With new regulations entering into force, banks are obliged to "open up" to new companies that offer innovative payment systems. They will do so through the implementation of “APIs”, applications that will allow obtaining bank data to third parties quickly and, above all, with total security. This advance is basic for the arrival of the new payment options.

Among the new payment methods the direct online transfer is the one that stands out. This system is expected to be a favorite in the future because it lowers business costs by offering speed and security to customers.

Less costs for businesses

The immediate consequence of the arrival of the PSD2 is clear: there will be more offer and more payment methods, the banks will no longer be the center of the transactions. Greater market opening is a great advantage for financial companies that want to offer new services, but especially for electronic businesses that will have cheaper payment options.

Improvement of UX (User Experience)

The regulation will make the usability of web pages more flexible. It will not be necessary to refer the user to the external platforms of the banks, this is a step forward in the user experience.

A better integration of payment platforms in online stores will result in improved conversion and increased business profitability. This point is key, it is shown that the more complex the payment system, the higher the abandonment rate of the website without making the purchase.

Who wins and who loses with PSD2?

The PSD2 regulation is a full-fledged revolution, as such it has winners and losers. The most affected by the new regulation are the traditional banks and savings banks that will see as part of their benefits are reduced by the introduction of new competitors on the scene.

Tourism sector will also go through its losses, having to find the best solution to meet the PSD2 without compromising the profitability of their businesses.

The last affected are online stores that have their own payment platforms because they must adapt to regulations due to the peculiarities of their personalized payment systems.

On the other side of the coin we have the users, the new financial companies that will introduce innovative payment systems and the rest of the online companies that will see their profits increased by the reduction of costs and by the increase of the conversion in their businesses .

How will online payments be from now on?

Easy and intuitive

The payment system will be integrated into the merchant's website, that is, you will not have to go to an external page of the bank to do it. Nor will you have the obligation to resort to physical cards as there will be more alternatives.

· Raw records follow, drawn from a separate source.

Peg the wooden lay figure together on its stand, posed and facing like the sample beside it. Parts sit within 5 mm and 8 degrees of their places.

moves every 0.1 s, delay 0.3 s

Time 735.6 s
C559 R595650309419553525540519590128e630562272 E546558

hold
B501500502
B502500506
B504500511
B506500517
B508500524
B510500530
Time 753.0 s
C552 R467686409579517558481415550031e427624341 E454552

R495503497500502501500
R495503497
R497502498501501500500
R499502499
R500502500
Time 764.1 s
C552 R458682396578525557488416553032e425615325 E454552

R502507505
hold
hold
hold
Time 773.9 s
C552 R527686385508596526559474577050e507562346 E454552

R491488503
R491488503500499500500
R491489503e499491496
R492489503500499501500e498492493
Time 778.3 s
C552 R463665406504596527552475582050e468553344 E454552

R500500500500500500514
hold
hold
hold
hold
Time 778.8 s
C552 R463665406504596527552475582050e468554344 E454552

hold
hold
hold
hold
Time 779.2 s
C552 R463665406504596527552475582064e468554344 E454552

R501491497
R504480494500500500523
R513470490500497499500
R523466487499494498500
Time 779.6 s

The simplicity and clarity of the new systems will also make them more agile and faster when completing purchases.


As we said at the beginning, the PSD2 is focused on making sure that the buyer is really who he says he is. The double identity verification system will reduce fraud options for charge retrocession.

Goodbye to coordinate cards, see you later to debit and credit cards

Some banks, to confirm transfers and perform other basic operations, require the use of the coordinate card. The typical message: "enter the C14 coordinate". This process will be history in the near future. With the arrival of the PSD2 it will not be necessary to resort to that plastic card.

What will happen with credit and debit cards?

The new regulations give free way to the presence of new payment systems, as we have seen in the article, but does not cut the wings to conventional cards. They will continue to be a usual form of payment, although in the virtual world they are expected to have a more secondary role.